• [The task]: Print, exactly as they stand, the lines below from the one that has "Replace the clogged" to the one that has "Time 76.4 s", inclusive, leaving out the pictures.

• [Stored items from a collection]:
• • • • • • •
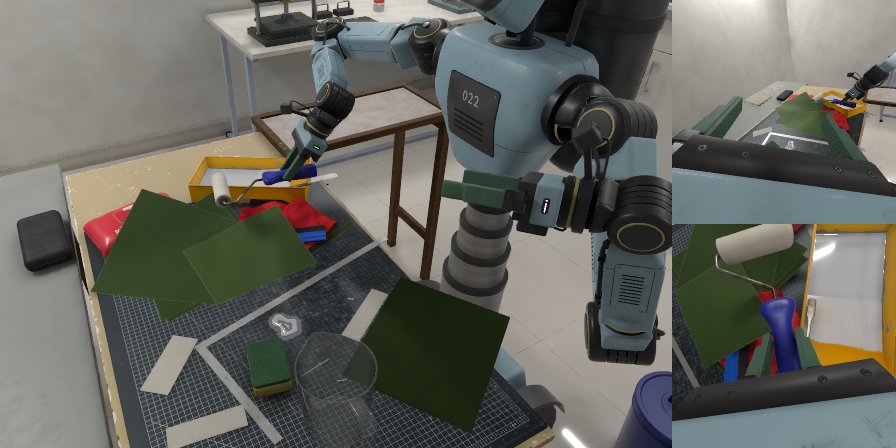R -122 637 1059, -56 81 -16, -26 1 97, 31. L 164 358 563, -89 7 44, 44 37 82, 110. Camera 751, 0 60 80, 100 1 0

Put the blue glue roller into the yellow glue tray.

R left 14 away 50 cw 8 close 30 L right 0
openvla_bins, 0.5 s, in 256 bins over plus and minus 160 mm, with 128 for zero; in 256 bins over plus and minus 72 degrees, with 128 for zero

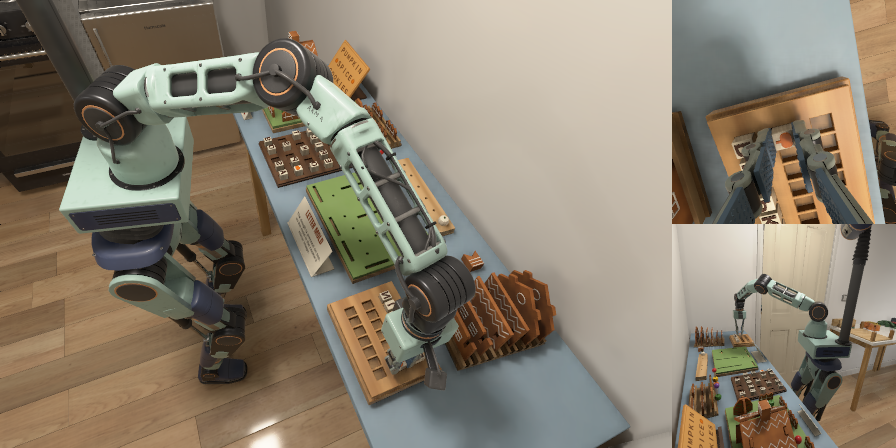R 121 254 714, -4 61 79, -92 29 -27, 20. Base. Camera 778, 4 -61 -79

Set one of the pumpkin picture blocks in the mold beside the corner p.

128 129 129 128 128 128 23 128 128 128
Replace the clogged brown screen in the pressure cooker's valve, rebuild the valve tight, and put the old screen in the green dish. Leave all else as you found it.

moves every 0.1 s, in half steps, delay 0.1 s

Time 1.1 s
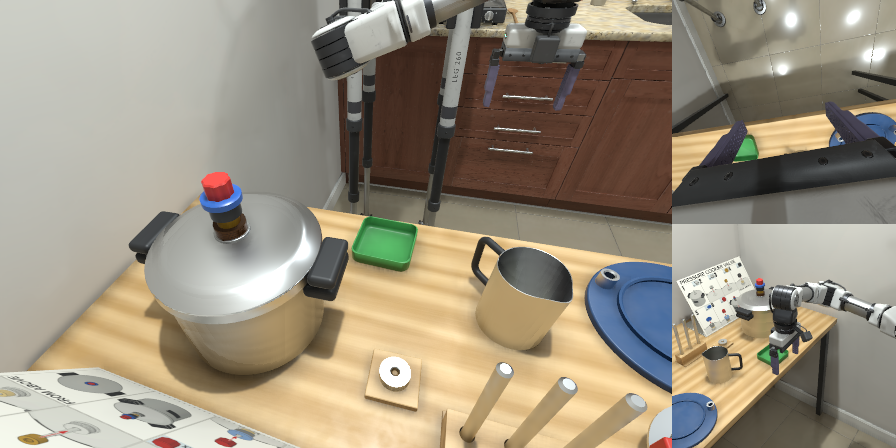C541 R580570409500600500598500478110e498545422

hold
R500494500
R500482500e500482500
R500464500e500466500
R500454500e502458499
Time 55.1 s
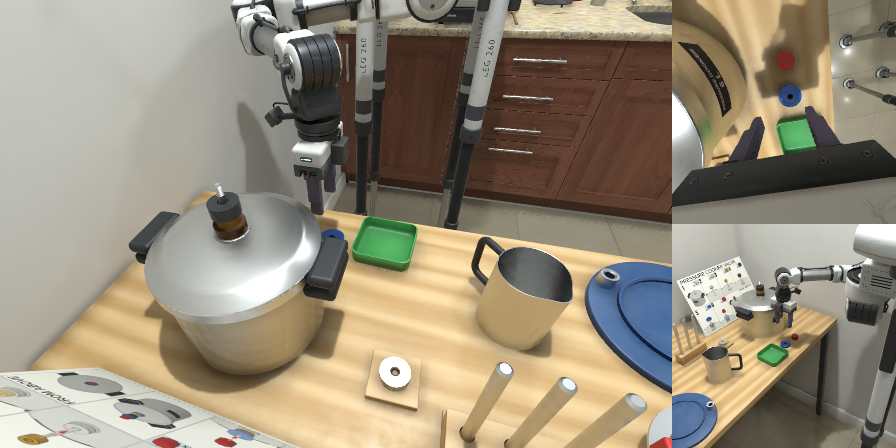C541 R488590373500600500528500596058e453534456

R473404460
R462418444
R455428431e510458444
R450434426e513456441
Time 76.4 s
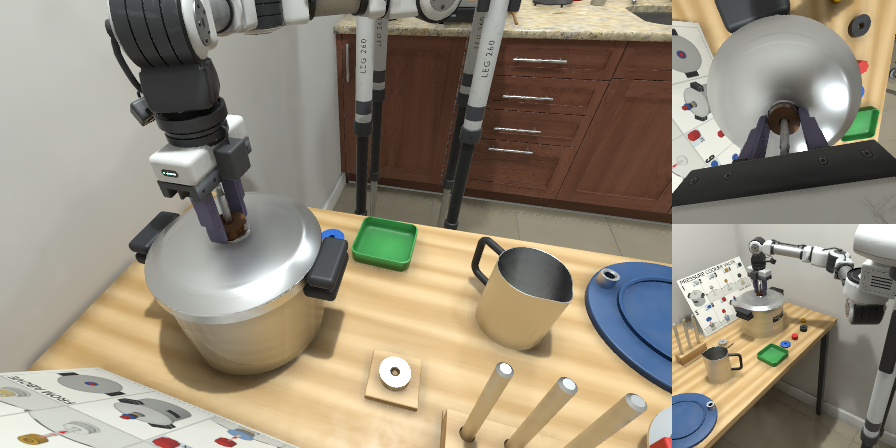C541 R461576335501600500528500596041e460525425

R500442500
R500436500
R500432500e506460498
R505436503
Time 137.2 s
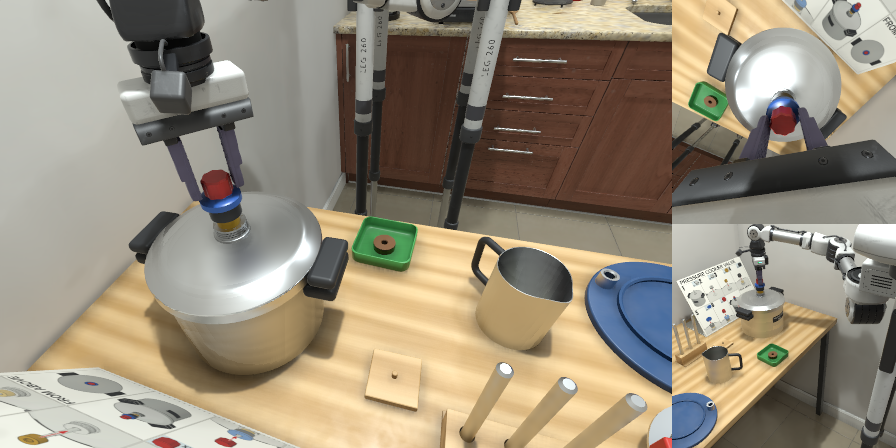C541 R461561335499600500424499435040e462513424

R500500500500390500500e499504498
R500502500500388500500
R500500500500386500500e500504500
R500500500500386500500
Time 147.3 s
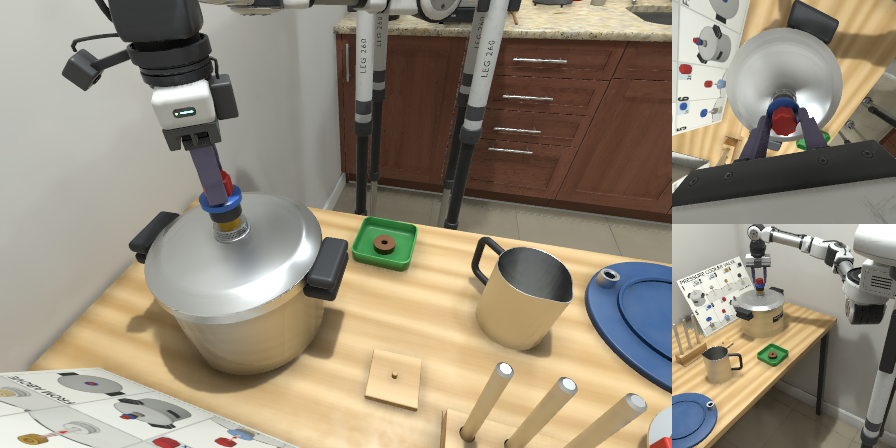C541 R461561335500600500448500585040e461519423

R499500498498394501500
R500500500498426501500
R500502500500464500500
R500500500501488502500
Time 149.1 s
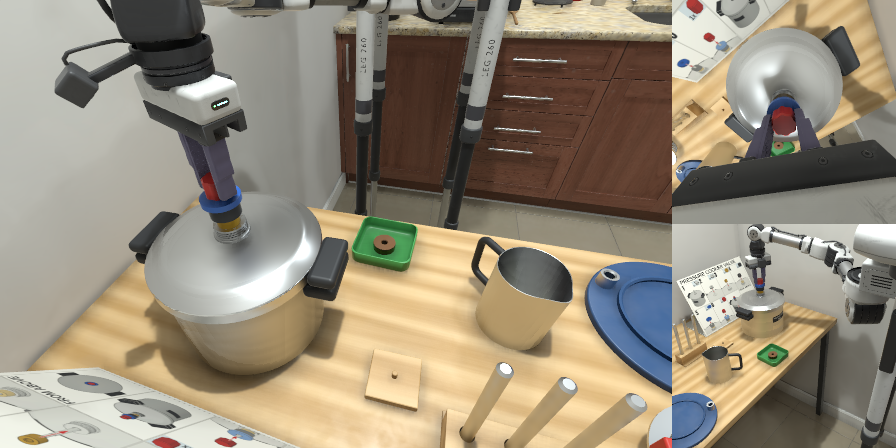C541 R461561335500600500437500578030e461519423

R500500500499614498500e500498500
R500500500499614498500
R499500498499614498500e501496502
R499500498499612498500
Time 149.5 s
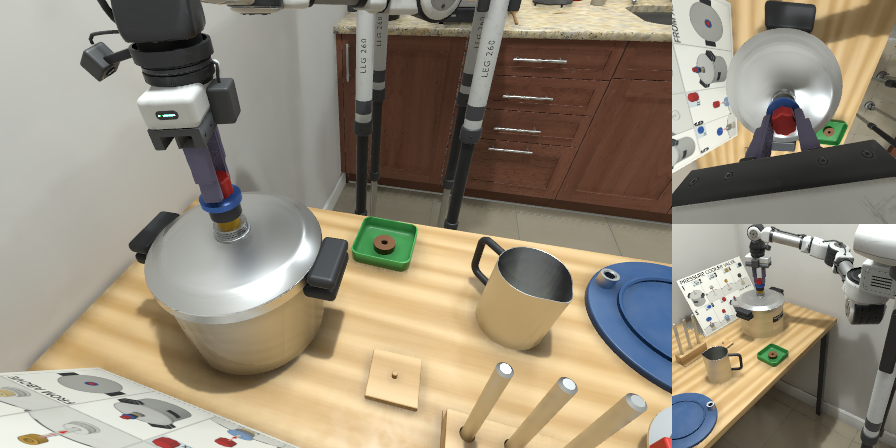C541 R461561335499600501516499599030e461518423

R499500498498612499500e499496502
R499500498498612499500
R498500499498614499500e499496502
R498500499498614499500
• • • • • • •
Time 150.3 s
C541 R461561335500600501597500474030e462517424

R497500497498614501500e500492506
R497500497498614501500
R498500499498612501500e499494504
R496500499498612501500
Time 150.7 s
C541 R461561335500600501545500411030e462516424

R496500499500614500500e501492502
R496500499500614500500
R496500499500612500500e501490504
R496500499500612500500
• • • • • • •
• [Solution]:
Replace the clogged brown screen in the pressure cooker's valve, rebuild the valve tight, and put the old screen in the green dish. Leave all else as you found it.

moves every 0.1 s, in half steps, delay 0.1 s

Time 1.1 s
C541 R580570409500600500598500478110e498545422

hold
R500494500
R500482500e500482500
R500464500e500466500
R500454500e502458499
Time 55.1 s
C541 R488590373500600500528500596058e453534456

R473404460
R462418444
R455428431e510458444
R450434426e513456441
Time 76.4 s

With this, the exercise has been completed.